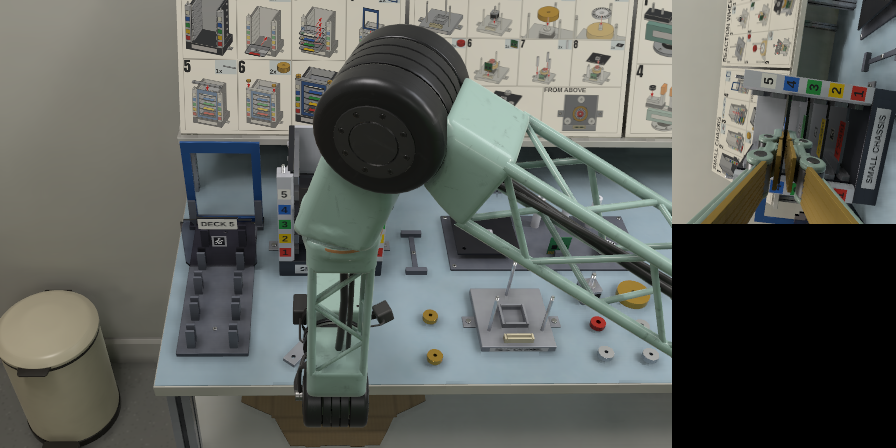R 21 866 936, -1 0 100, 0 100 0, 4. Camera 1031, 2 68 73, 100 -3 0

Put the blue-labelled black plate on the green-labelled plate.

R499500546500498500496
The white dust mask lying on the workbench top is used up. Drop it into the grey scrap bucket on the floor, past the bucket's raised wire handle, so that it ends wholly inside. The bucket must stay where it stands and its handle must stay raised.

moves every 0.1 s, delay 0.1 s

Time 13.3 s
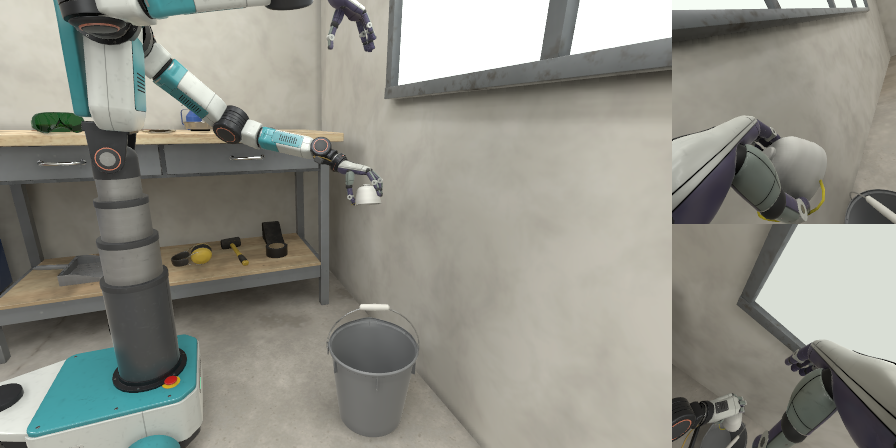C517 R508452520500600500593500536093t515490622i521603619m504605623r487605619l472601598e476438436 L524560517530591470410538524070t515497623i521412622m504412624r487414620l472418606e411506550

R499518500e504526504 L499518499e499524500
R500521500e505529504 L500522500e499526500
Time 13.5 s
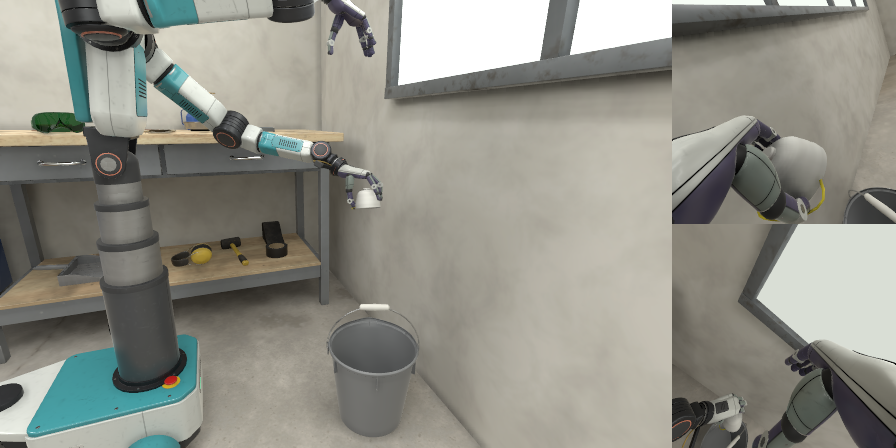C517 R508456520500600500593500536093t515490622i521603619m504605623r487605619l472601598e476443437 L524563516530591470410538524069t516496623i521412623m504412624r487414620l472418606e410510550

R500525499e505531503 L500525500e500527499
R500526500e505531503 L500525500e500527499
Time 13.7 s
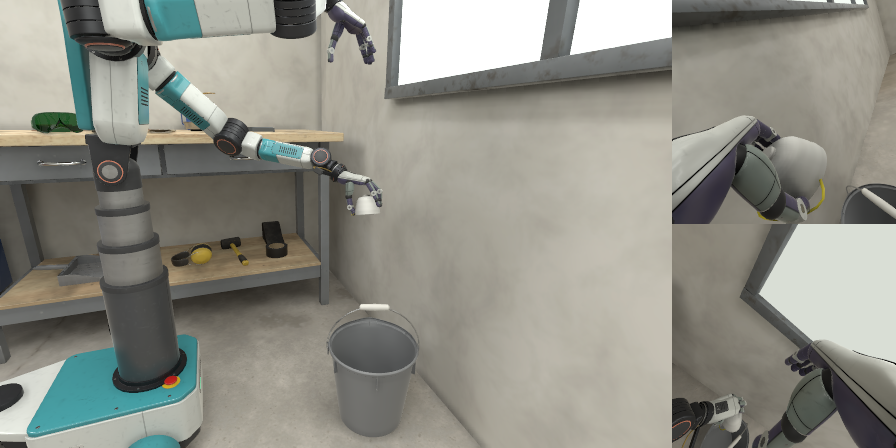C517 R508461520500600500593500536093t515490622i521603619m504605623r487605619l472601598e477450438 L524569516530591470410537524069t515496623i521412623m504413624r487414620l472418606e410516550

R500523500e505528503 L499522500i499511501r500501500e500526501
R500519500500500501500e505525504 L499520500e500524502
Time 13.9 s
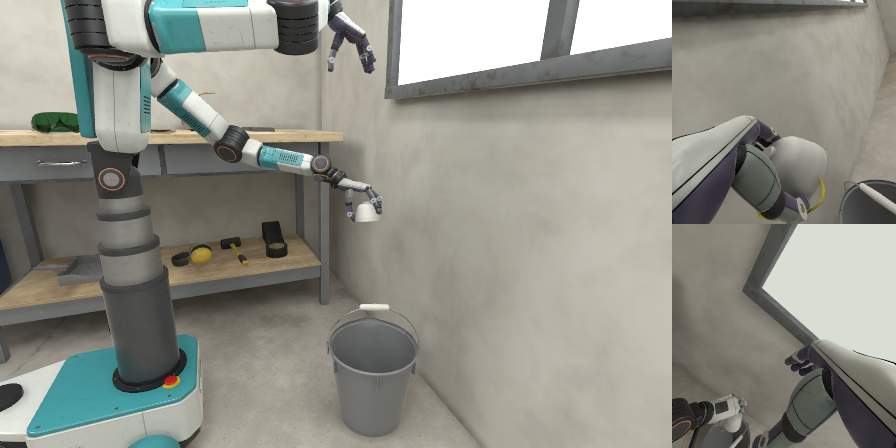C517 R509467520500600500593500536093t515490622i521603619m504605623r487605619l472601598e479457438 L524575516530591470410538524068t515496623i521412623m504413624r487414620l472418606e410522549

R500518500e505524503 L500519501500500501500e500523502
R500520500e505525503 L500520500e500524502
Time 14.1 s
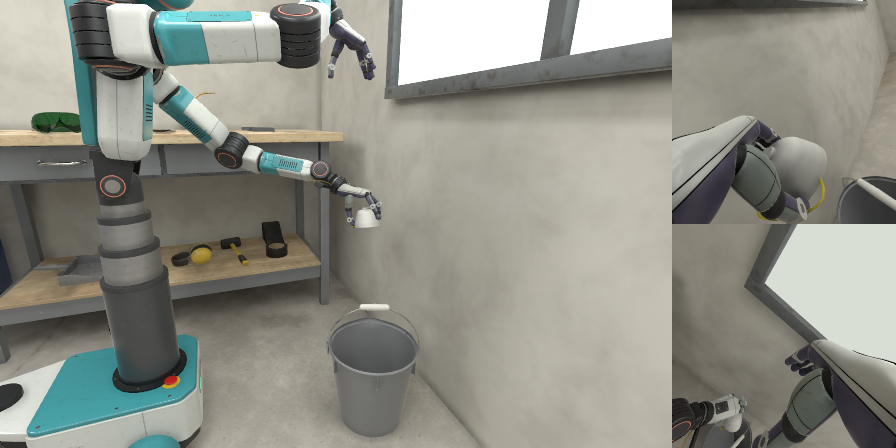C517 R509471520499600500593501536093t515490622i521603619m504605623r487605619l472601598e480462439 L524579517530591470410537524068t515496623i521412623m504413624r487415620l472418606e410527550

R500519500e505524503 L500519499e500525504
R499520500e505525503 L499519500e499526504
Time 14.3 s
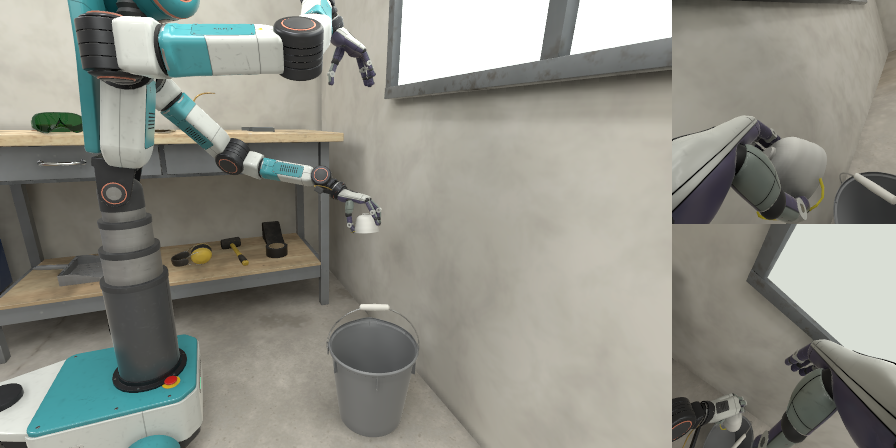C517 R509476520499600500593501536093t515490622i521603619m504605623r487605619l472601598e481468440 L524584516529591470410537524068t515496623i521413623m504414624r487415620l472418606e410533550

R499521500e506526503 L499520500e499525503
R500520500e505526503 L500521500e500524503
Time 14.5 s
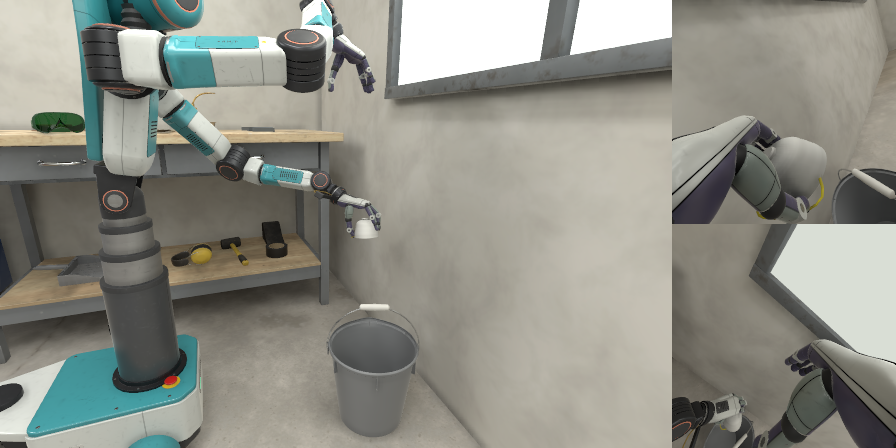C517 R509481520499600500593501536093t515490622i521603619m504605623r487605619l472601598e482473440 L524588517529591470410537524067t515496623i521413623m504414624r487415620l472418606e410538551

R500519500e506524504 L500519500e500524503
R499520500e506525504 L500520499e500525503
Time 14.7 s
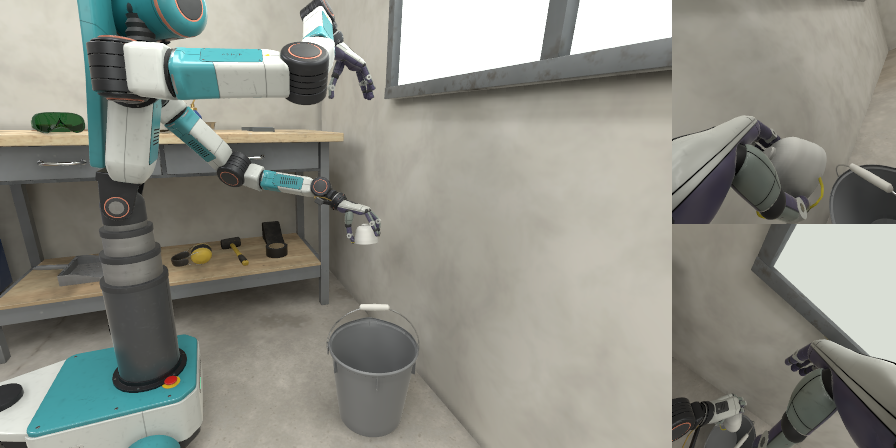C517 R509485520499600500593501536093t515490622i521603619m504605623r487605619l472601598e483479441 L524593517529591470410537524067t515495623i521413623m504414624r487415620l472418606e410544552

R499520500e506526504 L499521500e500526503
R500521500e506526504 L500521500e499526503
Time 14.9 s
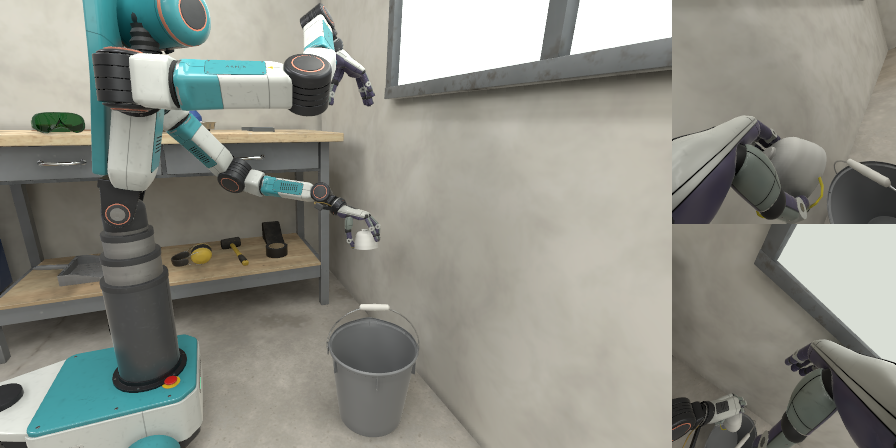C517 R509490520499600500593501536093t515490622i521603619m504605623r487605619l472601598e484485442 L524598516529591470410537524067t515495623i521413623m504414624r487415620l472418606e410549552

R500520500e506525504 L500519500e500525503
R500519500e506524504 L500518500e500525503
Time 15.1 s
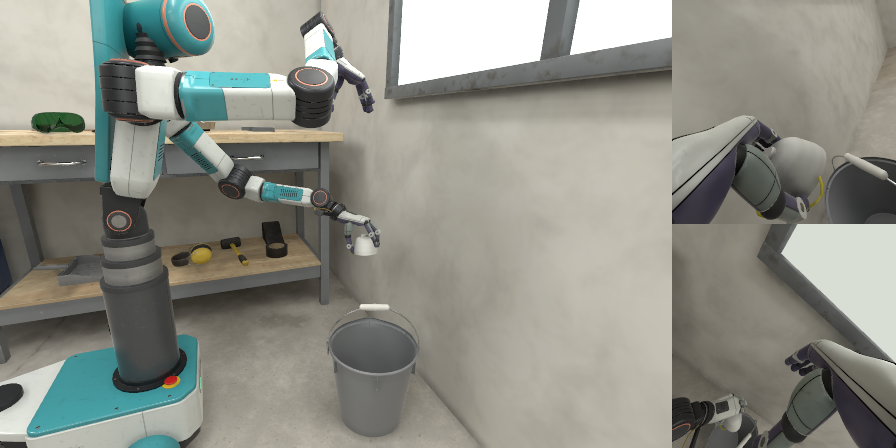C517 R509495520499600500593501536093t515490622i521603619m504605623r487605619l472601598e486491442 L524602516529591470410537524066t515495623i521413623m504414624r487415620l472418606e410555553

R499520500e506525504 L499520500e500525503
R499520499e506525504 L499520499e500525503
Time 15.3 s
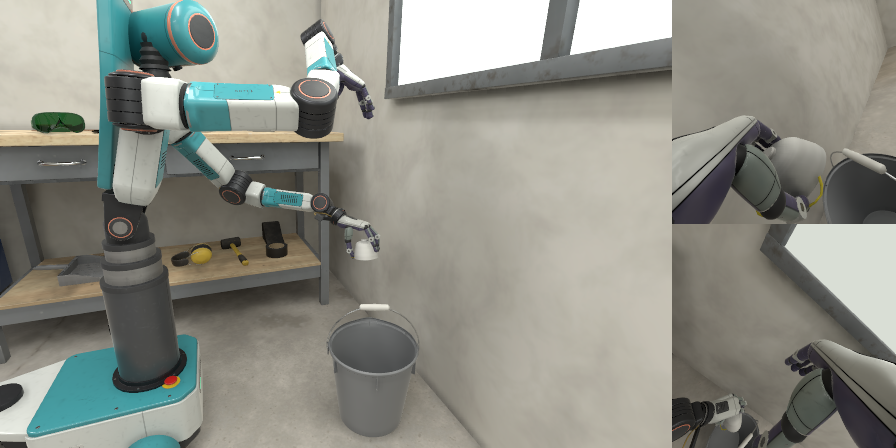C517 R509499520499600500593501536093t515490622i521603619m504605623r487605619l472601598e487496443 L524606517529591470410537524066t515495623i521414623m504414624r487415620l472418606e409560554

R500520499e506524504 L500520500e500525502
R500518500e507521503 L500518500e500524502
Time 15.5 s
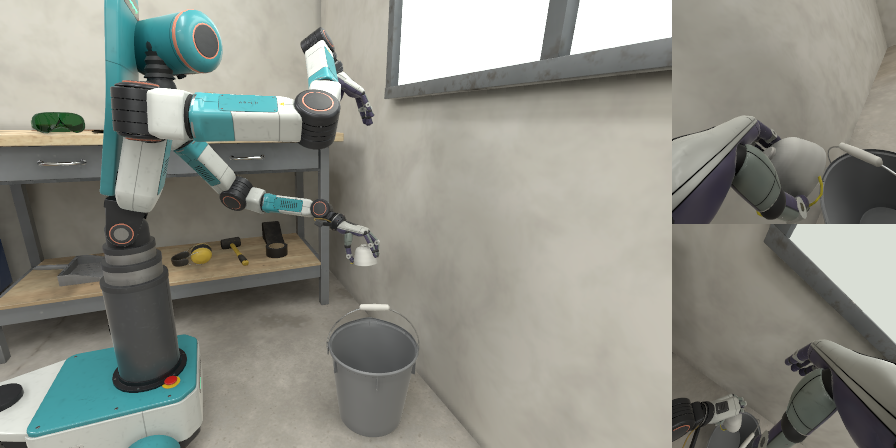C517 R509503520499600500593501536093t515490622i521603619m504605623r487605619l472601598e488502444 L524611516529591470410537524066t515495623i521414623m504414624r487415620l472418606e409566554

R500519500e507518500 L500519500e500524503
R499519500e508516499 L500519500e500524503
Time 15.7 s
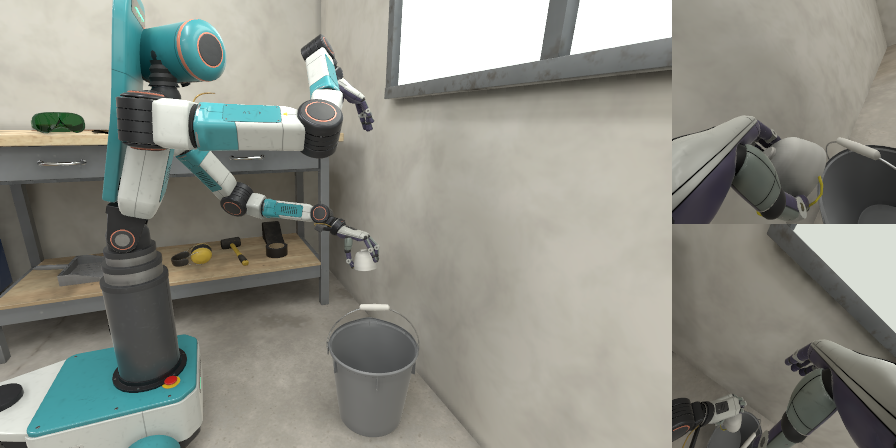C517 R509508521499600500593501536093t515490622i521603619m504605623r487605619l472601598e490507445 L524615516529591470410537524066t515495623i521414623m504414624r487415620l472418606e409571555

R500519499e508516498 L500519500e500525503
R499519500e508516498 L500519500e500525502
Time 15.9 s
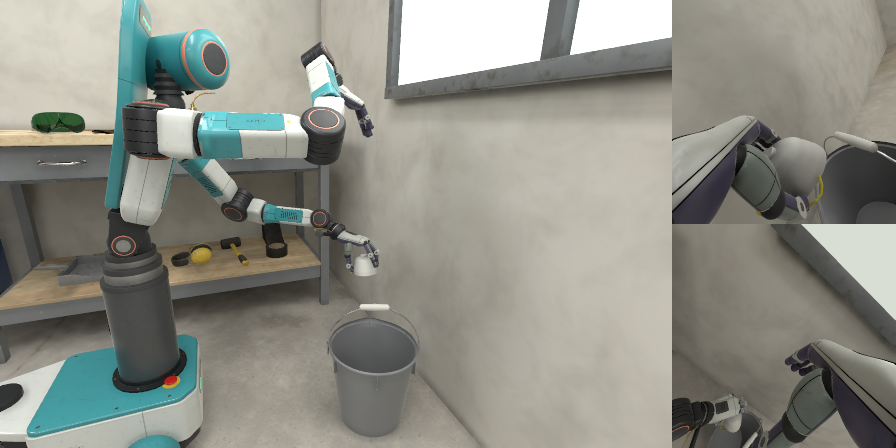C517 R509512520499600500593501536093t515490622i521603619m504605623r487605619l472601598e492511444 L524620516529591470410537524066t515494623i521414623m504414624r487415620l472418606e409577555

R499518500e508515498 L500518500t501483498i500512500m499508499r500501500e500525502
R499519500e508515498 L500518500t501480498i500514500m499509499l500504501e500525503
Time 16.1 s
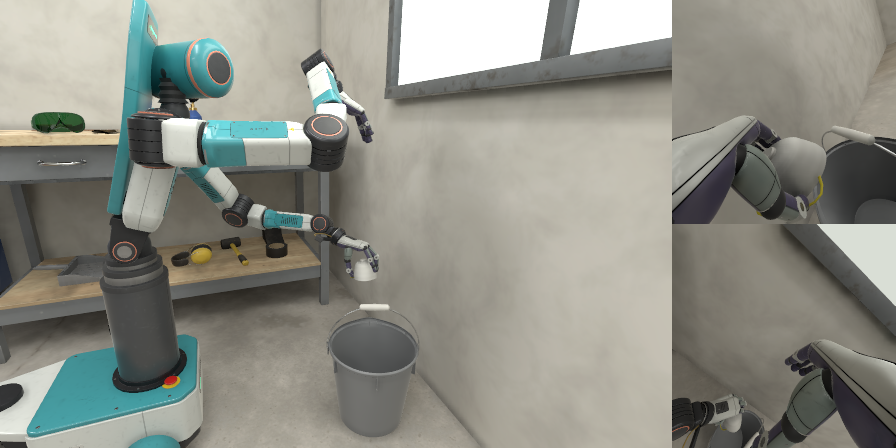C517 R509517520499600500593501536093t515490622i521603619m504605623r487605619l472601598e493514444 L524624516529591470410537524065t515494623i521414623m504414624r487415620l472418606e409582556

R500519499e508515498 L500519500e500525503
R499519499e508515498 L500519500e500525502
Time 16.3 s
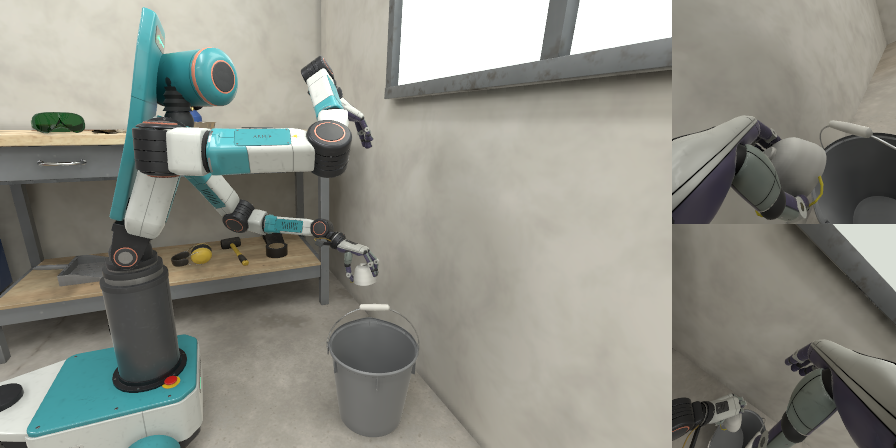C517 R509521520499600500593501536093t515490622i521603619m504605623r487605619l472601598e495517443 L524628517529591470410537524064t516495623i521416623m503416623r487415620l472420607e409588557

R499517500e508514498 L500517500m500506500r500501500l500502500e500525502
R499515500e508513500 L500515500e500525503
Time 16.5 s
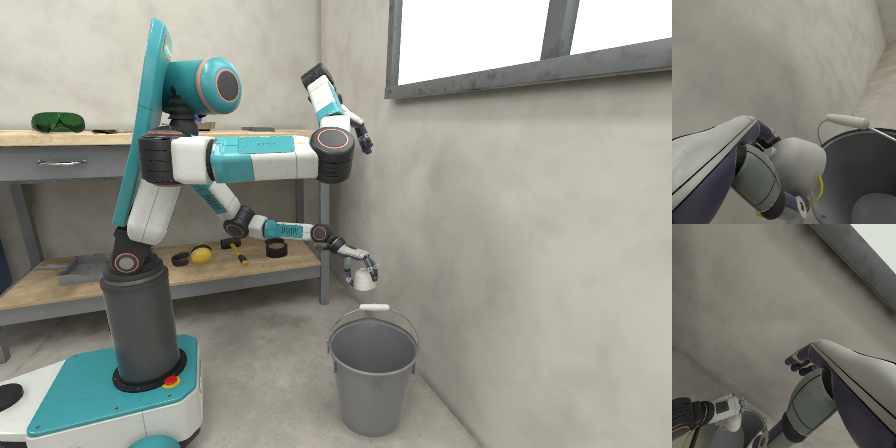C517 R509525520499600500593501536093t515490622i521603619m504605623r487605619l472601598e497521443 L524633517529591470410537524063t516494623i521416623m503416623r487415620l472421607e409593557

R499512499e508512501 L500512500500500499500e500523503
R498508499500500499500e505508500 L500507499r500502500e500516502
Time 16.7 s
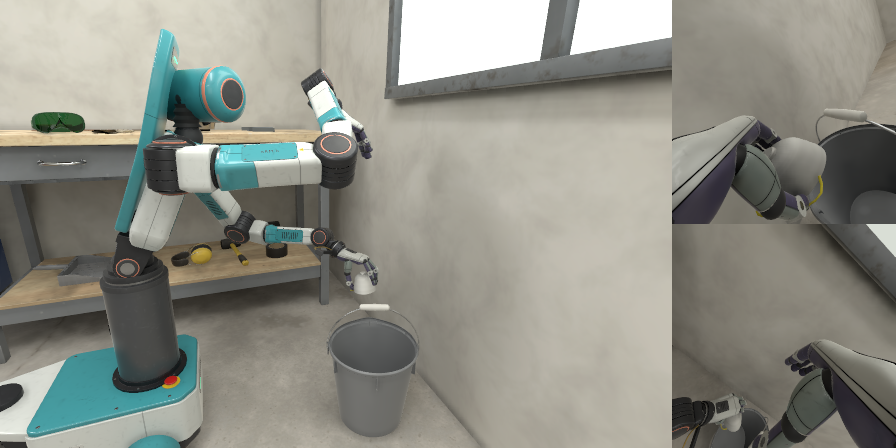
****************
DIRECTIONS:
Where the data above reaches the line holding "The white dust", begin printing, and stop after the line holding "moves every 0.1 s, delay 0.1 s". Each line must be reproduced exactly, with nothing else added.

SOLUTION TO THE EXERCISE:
The white dust mask lying on the workbench top is used up. Drop it into the grey scrap bucket on the floor, past the bucket's raised wire handle, so that it ends wholly inside. The bucket must stay where it stands and its handle must stay raised.

moves every 0.1 s, delay 0.1 s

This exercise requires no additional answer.